そう、そういうことが気になる人って、たぶん少数なのよ。
大抵の人は、警察組織に関して詳しい知識を持っていないはずなのよ。
警察庁と警視庁の具体的な違いも、良く分からない人が少なくないんじゃないかと思うわけ。
だから、そういう観客に向かって、警察庁と警視庁の複雑な人間関係を詳しい説明も無しに描写して、それで充分に伝わるのかと疑問に思うんだが。

この映画、ガッカリさせられるポイントが複数ある。
タイトルが『容疑者 室井慎次』なので室井は殺人など重大犯罪の容疑で捕まるのかと思ったら、違うのよね。
あと、室井が容疑者だということに意味があるのは拘置されている期間だけで、釈放された後は「室井の捜査が 妨害される」という追い込み方はしても、「室井の容疑が濃くなる」とか「法廷で次々に不利な証言が飛び出す」という追い込み方は 無いのよね(というか法廷に至る前に解決しているし)。
警察庁と警視庁の対立という要素も、ガッカリのポイントになっている。
室井が勢力争いのゴタゴタに巻き込まれるという部分が大きく扱われているので、事件の裏に組織が絡んでいるのかと思いきや、全く関係が無いのね。
で、事件の真相は「恋愛を巡るゴタゴタ」という、ものすごく個人的なこと。
その萎みっぷりは、ガッカリさせるのに充分すぎるほどだ。
いや、犯人の存在感が薄いのは「踊る」シリーズの特徴かもしれんが、それにしてもキツいわ。

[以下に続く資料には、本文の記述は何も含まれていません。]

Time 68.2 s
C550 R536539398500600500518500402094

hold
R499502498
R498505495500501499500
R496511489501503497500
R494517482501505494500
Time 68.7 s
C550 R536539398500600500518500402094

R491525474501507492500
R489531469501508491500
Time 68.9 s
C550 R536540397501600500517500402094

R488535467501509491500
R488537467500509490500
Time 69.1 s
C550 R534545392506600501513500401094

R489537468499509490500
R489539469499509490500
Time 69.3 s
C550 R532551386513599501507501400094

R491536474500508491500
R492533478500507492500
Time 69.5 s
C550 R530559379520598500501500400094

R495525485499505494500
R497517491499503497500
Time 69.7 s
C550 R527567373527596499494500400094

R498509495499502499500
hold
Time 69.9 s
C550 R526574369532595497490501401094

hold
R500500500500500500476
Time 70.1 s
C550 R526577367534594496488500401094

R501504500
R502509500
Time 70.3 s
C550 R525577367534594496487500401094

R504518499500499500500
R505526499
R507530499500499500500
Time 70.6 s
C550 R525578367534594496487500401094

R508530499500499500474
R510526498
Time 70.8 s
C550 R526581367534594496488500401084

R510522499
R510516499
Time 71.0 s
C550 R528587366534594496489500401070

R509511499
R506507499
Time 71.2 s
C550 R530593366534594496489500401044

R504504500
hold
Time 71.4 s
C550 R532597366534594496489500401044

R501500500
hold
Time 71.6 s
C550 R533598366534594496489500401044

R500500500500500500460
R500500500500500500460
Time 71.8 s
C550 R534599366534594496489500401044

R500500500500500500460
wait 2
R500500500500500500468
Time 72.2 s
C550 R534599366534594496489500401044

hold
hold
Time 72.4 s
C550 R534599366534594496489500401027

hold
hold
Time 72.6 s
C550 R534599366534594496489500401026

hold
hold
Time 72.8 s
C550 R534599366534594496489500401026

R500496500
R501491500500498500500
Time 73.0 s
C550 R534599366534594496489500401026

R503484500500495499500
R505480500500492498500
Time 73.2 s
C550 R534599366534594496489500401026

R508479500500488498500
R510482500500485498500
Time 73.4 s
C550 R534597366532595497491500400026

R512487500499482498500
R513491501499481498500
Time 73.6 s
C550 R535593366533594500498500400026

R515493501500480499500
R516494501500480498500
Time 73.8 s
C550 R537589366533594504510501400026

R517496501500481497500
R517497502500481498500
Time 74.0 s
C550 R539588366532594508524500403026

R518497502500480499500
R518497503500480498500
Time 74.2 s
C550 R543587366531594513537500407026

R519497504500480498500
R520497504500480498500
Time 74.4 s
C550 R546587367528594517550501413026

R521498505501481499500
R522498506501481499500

室井が無口な分、久美子にナレーションまで担当させて話を進行させている(それも序盤だけで終わっているが)。
久美子を主導する役割に置くことで、室井ではなく彼女が主役のようにも思えてくる。
スピンオフなのに、ニューキャラがそれではマズいだろう。
室井がメインで動かないのであれば、別の「踊る」ファミリーを主導的立場に持って来るべきだ。
素直に新城補佐官と沖田管理官をメインに据えて、久美子をもっとサブ的立場に回した方が良かったのではないか。

室井って結局のところ、ほとんど何もしていないのよね。
理不尽な容疑で逮捕され、警察組織の対立に翻弄されたり灰島に追い込まれたりする様子を描いておきながら、室井が反撃することは全く無い。 怒り爆発で組織を糾弾したり、灰島を打ちのめしたりすることも無い。
ポール・ヴァーホーヴェン風味で、イヤな野郎どもは揃いも揃ってノホホンと生き延びるのだ。
室井は、事件を捜査して解決に導くことも無い。室井がやったことと言えば、犯人に謝罪することぐらいだ。
いやいや、悪いのは100パーセント、犯人であって、アンタは何も悪くないだろうに。
その部分で過去の恋人自殺を絡めているつもりなのかもしれんが、完全に不発だし。
その恋人自殺を言われるシーンで怒りを爆発させるが、室井に足りないのは怒り以外の感情表現なのよね。

というか、そもそも室井が動かないというだけでなく、捜査がまるで進展していかないのよね。
工藤も思ったほど出てこないし、久美子もまるで役に立っていないし。
久美子は終盤で灰島のミスを指摘するが、さんざん狡猾なワルっぷりを見せ付けてきた灰島が自分のミスで反撃を食らうってのは、どうなのよ。そのシーンだけでも、久美子が1つ上を行く形にすべきじゃないのか。
とどのつまり、室井も工藤も久美子も、ほとんど何もしないまま話は進んでいく。
事件を解決に導き、室井を助けたのは、全て裏で行動していた新城補佐官と沖田管理官のおかげである。
ってことは、この2人に関してはスピンオフ作品を作れそうだ。
何しろ灰島で2時間ドラマを企画するぐらいなんだから、この2人でも行けるでしょ。